L’AFL-CIO représente environ 300 000 travailleurs en Oregon. Même si le syndicat n’était pas directement concerné par ce débat, il a participé aux audiences et plaidé la cause des joueurs. Un dirigeant de l’AFL-CIO a exhorté la législature à ne pas priver de jeunes citoyens des faibles recours dont ils disposent en matière de relations de travail et à laisser les tribunaux faire leurs devoirs.

L’AFL-CIO a par ailleurs rappelé que les hockeyeurs juniors pratiquent une activité dont les risques pour la santé sont nettement plus élevés que les activités pratiquées par les travailleurs en général, et que ce facteur devait être pris en considération dans la décision de maintenir leur protection légale.

D’autres intervenants s’en sont mêlés et les normes du travail n’ont finalement pas été modifiées en Oregon.

Au Québec, qui plaidera la cause des joueurs de la LHJMQ?

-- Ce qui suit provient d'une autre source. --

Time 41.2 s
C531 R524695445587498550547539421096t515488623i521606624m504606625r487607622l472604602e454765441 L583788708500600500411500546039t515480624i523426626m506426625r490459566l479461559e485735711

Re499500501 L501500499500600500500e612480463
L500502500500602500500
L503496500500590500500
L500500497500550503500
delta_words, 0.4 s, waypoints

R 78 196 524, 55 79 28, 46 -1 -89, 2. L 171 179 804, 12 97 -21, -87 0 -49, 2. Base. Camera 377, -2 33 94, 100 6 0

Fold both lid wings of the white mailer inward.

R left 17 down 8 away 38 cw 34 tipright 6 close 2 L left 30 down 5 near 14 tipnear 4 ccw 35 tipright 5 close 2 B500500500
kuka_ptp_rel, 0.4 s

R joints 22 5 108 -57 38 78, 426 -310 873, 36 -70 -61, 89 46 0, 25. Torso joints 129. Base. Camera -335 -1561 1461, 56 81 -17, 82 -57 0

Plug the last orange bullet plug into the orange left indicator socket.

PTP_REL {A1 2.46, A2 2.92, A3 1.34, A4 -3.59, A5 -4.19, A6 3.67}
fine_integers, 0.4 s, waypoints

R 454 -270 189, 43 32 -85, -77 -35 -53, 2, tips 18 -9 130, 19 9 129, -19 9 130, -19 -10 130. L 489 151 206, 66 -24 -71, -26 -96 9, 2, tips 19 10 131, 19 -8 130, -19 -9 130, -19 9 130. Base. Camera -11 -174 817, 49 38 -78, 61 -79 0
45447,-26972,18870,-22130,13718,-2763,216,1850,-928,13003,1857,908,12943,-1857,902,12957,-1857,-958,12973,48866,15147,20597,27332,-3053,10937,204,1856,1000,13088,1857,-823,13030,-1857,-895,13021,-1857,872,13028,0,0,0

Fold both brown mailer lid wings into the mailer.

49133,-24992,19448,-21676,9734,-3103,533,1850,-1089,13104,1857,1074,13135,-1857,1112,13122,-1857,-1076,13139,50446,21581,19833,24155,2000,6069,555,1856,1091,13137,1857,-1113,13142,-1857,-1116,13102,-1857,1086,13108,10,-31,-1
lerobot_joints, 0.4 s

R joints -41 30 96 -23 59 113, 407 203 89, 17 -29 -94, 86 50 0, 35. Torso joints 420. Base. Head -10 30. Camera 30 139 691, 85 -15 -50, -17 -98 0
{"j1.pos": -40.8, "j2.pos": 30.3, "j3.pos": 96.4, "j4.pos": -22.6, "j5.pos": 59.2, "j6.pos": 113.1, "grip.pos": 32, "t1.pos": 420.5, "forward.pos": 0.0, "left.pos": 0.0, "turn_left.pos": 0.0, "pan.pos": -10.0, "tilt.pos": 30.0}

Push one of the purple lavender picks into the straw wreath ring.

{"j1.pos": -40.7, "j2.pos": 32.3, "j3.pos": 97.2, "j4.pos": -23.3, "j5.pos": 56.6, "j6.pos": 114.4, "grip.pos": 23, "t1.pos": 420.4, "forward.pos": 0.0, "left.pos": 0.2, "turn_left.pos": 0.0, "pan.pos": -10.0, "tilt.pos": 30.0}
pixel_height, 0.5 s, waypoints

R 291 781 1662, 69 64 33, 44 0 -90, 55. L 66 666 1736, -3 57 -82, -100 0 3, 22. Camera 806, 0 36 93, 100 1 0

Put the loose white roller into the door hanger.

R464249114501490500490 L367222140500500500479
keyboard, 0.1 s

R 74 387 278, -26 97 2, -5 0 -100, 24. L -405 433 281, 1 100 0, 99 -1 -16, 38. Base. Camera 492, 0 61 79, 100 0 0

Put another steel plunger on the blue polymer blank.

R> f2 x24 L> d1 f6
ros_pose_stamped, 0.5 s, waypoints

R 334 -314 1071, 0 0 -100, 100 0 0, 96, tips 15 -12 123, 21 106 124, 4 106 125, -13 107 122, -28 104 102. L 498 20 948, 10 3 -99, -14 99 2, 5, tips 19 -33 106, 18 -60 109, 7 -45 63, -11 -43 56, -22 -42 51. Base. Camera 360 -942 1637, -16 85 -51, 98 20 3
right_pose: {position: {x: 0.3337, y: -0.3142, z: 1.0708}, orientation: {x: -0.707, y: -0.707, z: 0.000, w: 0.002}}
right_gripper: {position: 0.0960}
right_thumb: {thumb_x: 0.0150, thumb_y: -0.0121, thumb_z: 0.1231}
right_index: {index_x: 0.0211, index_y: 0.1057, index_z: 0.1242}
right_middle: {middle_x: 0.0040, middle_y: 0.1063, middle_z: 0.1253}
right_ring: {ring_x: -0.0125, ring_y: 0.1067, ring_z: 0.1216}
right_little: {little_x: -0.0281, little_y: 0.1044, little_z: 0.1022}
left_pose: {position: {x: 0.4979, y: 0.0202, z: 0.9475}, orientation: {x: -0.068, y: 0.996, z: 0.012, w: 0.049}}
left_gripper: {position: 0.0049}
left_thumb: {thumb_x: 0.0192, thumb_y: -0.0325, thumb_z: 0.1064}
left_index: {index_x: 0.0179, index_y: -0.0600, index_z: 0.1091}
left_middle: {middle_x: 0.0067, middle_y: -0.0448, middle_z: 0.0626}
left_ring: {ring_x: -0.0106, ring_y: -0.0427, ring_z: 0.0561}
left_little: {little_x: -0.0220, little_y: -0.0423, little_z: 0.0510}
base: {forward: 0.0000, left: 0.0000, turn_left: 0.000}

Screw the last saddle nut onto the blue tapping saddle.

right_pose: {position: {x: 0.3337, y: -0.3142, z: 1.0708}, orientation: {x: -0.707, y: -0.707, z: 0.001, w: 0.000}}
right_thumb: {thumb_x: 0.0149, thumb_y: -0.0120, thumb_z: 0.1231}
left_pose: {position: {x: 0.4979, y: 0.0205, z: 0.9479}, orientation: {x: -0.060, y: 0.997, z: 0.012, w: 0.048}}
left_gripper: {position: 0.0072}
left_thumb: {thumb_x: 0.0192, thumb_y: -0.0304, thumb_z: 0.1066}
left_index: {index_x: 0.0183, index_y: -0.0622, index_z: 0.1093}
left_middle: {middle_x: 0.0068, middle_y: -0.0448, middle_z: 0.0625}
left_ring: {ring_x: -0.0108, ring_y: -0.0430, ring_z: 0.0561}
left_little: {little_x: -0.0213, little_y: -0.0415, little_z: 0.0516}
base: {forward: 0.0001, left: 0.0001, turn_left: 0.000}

Un groupe de pression étranger dont la crédibilité est moyenne – pour être poli – tentera de sensibiliser les élus de l’Assemblée nationale le 28 mai prochain. Mais où sont la CSN, la FTQ et les autres grandes centrales québécoises censées, justement, défendre les droits des travailleurs et viser à les étendre plutôt qu’à assister à leur étiolement?